Do You Have a Right to Seal or Expunge Your Record under Florida Law?

Expunge FL Record
Expunge FL Record

A denial of your motion is like a rejection of your request. Can a court reject your request to seal or expunge your FL record? Yes, but with limits.

Florida law permits defendants to seal or expunge their criminal records.   If you want to seal or expunge your Florida record, you must meet certain eligibility requirements. Not everyone qualifies for a record seal or expunction. If you want to expunge your Florida criminal record, there is a list of requirements that you must meet. The requirements are set forth in Section 943.0585 of the Florida Statutes. If you do not meet the requirements for a record expunction, you may be able to seal your Florida criminal record pursuant to Section 943.059.  While these two laws are very similar to one another, Section 943.059 allows a person to seal his or her record, even if he or she has pleaded guilty or no contest to the charge.
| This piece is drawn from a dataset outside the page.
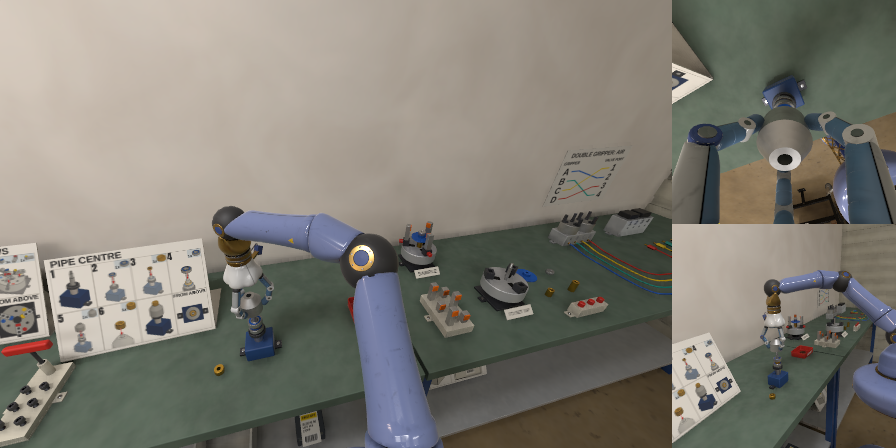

If you do fulfill the requirements of Florida Statute Section 943.0585 to expunge your record or Section 943.059 to seal your record, this does not guarantee that you will be able to do so. The law makes it clear that a person does not have an absolute right to seal or expunge his or her record in Florida. In fact, Section 943.0585 specifically states, “This section does not confer any right to the expunction of any criminal history record, and any request for expunction of a criminal history record may be denied at the sole discretion of the court.” Section 943.059 reads similarly, “This section does not confer any right to the sealing of any criminal history record, and any request for sealing a criminal history record may be denied at the sole discretion of the court.” This does not mean that the court has the right to deny a petition to seal or expunge a Florida criminal record for just any reason.
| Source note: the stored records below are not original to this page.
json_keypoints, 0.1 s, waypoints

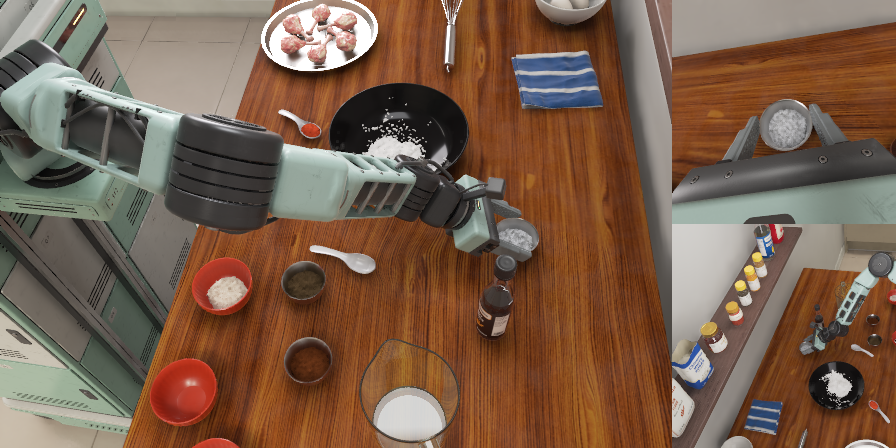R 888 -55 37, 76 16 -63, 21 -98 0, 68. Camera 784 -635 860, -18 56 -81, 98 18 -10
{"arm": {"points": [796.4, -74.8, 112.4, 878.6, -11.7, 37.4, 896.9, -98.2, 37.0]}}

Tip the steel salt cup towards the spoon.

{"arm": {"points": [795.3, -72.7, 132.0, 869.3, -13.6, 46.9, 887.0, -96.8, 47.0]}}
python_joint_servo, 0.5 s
For example, if your Jacksonville criminal attorney has petitioned the court to expunge your record, there may be an instance when a hearing is required. After listening to your lawyer’s position along with the state attorney’s argument, the court will make a ruling. The court will decide whether or not to grant or deny your motion to expunge the record. If the court denies your motion, it must do so within the confines of the law. Your Jacksonville criminal lawyer will be in a better position to explain this to you and prepare you for the hearing.
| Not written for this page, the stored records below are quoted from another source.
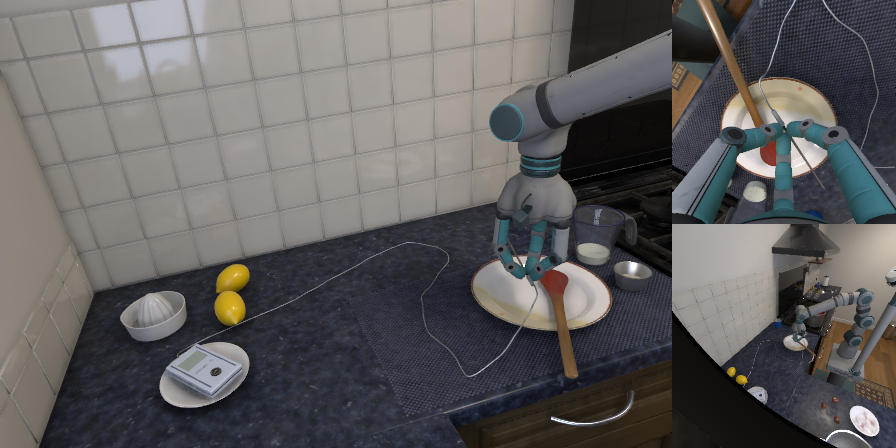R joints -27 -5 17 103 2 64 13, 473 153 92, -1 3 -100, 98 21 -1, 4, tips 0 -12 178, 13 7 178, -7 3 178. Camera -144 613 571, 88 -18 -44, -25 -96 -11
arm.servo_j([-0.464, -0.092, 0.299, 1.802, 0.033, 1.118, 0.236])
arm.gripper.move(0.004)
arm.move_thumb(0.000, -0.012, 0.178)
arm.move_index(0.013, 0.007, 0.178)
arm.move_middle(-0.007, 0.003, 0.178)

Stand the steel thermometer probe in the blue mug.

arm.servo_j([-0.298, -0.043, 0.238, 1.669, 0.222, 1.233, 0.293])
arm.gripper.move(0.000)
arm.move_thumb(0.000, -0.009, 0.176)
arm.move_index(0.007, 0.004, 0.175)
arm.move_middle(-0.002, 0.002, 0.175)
There have been several Florida appellate cases in which an appeals court reversed the lower court’s denial of a petition to seal or expunge a criminal record. In some of these cases, the court denied the petitioner’s motion without a valid reason. Here is a case from 2012 that serves as a good example.  In Shanks v. State, the First District Court of Appeals reversed the lower court’s decision to deny Shank’s petition to seal his criminal history. It is important to note that the First DCA is the appeals court for the Jacksonville area, including Duval, Nassau, and Clay County FL. The facts of Shanks v. State are as follows:

“Mr. Shanks had entered a plea of nolo contendere to a charge of possession of cocaine, in violation of section 893.13(6)(a), Florida Statutes (2009). The trial court withheld adjudication of guilt and sentenced him to twelve months’ drug offender probation with the special condition that he complete a six-month recovery program. Upon request of his probation officer, Mr. Shanks’ probation was terminated early. He then filed his petition to expunge or seal, which meets all rule and statutory criteria.” Shanks v. State, 82 So. 3d 1226, 1226-27 (Fla. 1st DCA 2012).

The Florida First District Court of Appeals quoted the law that applied from an older Florida appellate case:

“‘[O]nce an applicant satisfies the criteria set forth in Rules 3.692 and 3.989(d), the applicant is presumptively entitled to an order to seal or expunge court records. However, the petition is addressed to the sound discretion of the trial court, and the petition may be denied if there is good reason for denial based on the facts and circumstances of the individual case.’ Anderson v. State, 692 So.2d 250, 252 (Fla. 3d DCA 1997) (citation omitted).”

In Shank, the lower court simply denied the petition to seal the criminal record without reason. The problem is that “the trial court entered an order denying the petition to seal, stating (apart from formal parts) only: ‘Having thoroughly reviewed the case and in consideration to the Amended Petition to Seal Criminal History Record, Response, and being fully advised in the premises, this Court denies the Petition to Expunge/Seal, pursuant to F.S. § 943.059.’” The Florida appellate court ruled that this was insufficient:

“Here denial in the exercise of sound discretion would have required some good reason based on facts and circumstances of Mr. Shanks’ individual case. But ‘[w]ithout [any] evidence at [a] hearing or stating any reason for denying [Mr. Shanks’] request in its order, it appears the trial court had no factual basis to support the denial of [Mr. Shanks’] request to seal his records.’ Cole v. State, 941 So.2d 549, 551 (Fla. 1st DCA 2006). Accordingly, we reverse and remand for further proceedings. See Light v. State, 80 So.3d 414 (Fla. 1st DCA 2012); Hobbs v. State, 80 So.3d 415 (Fla. 1st DCA 2012); Baker v. State, 53 So.3d 1147, 1148–49 (Fla. 1st DCA 2011); VFD v. State, 19 So.3d 1172, 1175 (Fla. 1st DCA 2009).”